[Federated-fs] Discussion of FSN resolution: what is required vs what is expected
Daniel Ellard
ellard at netapp.com
Tue May 1 18:55:11 PDT 2007
A few points related to FSN resolution came up in the conference call, so I
think it's a good idea to discuss the current draft requirements and
different methods that can satisfy those requirements.
The first requirement is that an FSN must convey two pieces of information:
1. The NSDB that "owns" the information about the FSN.
2. The "junction key" that identifies the fileset and is used by the "owner"
NSDB as the key for information about that fileset.
This leads to the simple resolution mechanism outlined in the current draft:
to find the FSLs for an an FSN, use the FSN to find the NSDB, and then ask
the NSDB for the FSLs for the junction key represented by the FSN.
Given the current requirements and definition, this resolution method MUST
work. However, there is no requirement that this is the resolution method
that must be used! This method is the fallback when all else fails
(although for a simple implementation, it could be the only method).
For example, in a clustered system, all servers in the cluster might funnel
their requests through a local proxy NSDB that caches the responses from the
owner NSDBs. If two servers request the same resolution within a short
period of time, then the first might have to go through to the owner NSDB,
but the second could be answered from the cache. Cache entries would be
marked stale and invalidated after a given period of time elapsed. A
callback could be registered at the owning NSDB for FSNs of local interest
(i.e., the FSNs present in junctions within the section of the namespace
implemented by the server), if that turns out to work better than polling.
There are many solutions to this kind of problem, but I won't claim to know
enough about the parameters of the system -- how many nodes, how fast the
FSN bindings change, etc -- to pick the winner. I don't think we'll know
for sure until we actually build one, but we need to make something flexible
enough that the real behavior of the system can emerge. We don't want
something that admins only use in limited ways because those are the only
ways that the system works!
One solution that doesn't satisfy the current criteria is to use a
hierarchical system, similar to DNS. The resolution method starts with a
local NSDB (or similar service) and escalates up through the hierarchy until
the value is found, and then the results are cached along this path. The
problem with this approach is not technical -- we know how to do this. The
problem is that I don't see a way to map a hierarchy onto a federation of
peers. The federation member(s) that hosts the root(s) of the hierarchy
have an asymmetric relationship with the other members. Instead of a
junction being a relationship between two federation members, now additional
federation members may be required in order to traverse a junction.

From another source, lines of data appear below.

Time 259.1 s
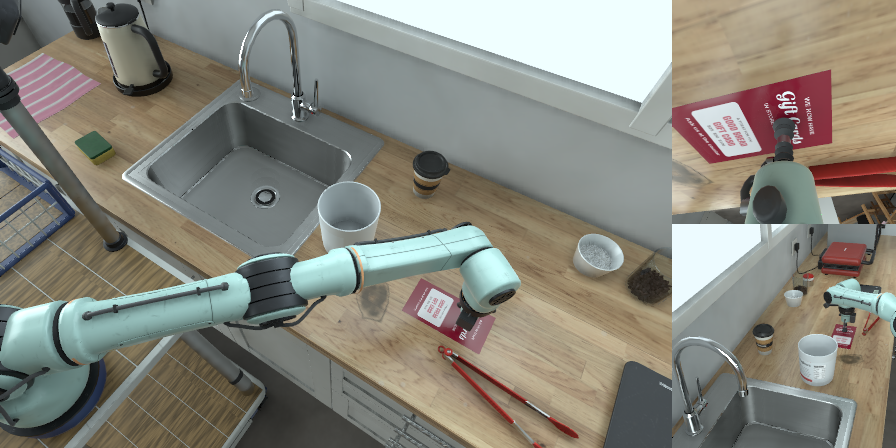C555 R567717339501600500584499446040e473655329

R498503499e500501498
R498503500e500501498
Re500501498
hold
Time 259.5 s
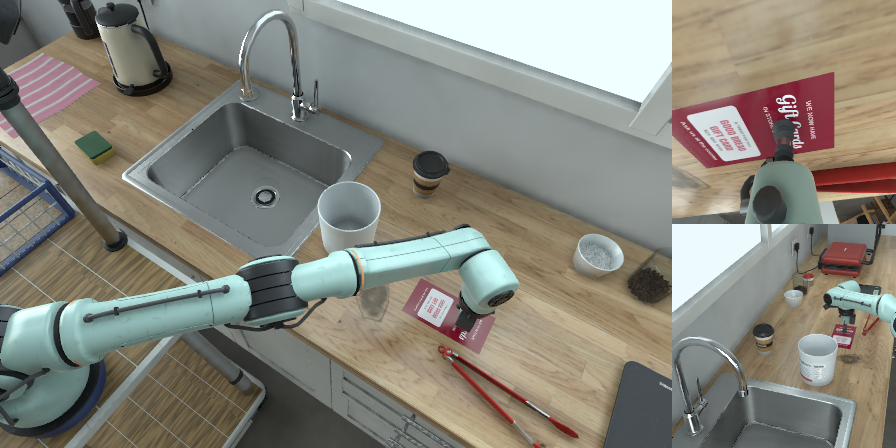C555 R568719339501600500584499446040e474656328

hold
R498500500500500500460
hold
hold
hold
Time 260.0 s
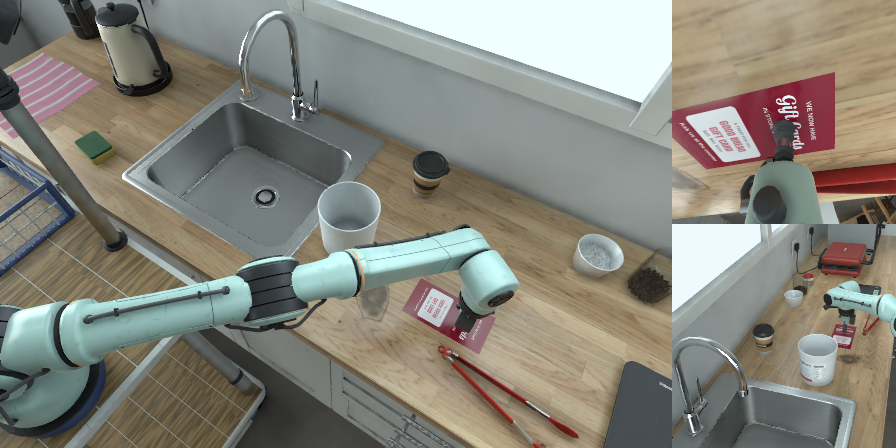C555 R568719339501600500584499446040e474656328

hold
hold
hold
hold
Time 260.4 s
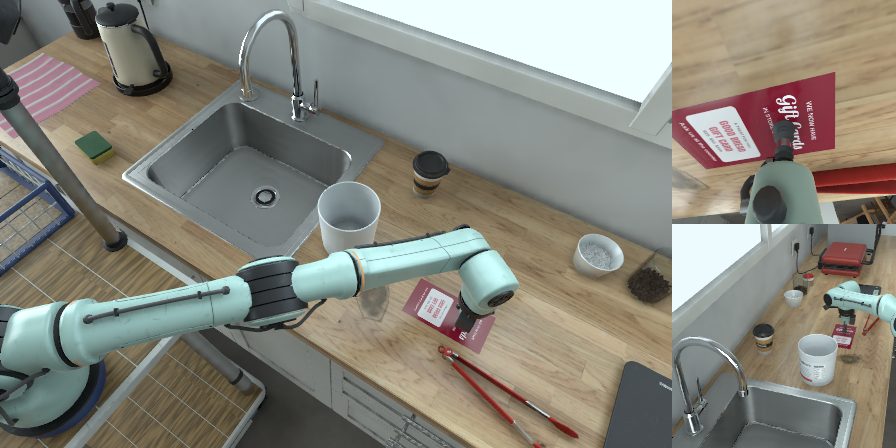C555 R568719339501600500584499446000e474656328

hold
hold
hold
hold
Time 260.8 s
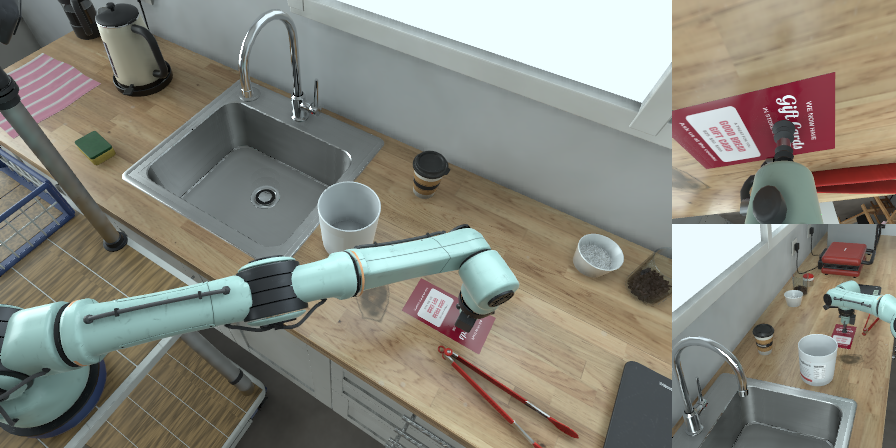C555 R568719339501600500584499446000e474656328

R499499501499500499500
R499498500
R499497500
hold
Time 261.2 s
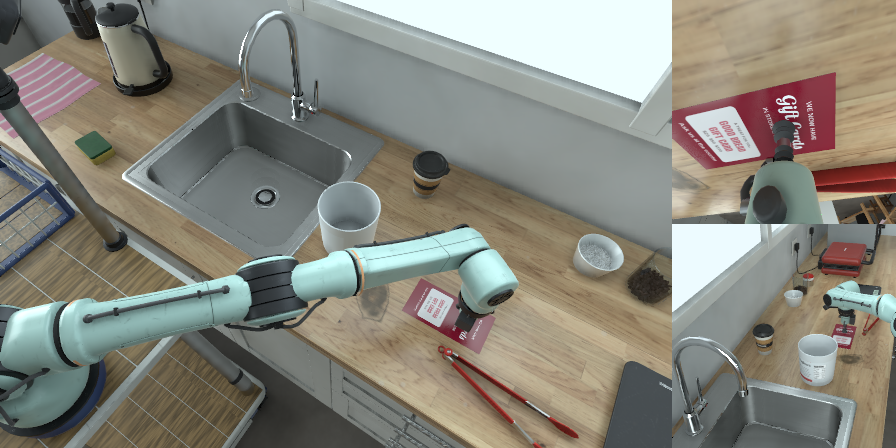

You may note the arguable contradiction (or hypocrisy) that I am opposed to
using intra-federation DNS-like resolution for FSNs, but I am perfectly
happy assuming that the system uses DNS to perform many federation-oriented
tasks, such as finding NSDBs or naming the servers on which filesets are
implemented. This is because the DNS framework is a superset of any
federation -- the root servers (and probably most of the ancestors on the
way to the root) are independent of and/or outside of the federation.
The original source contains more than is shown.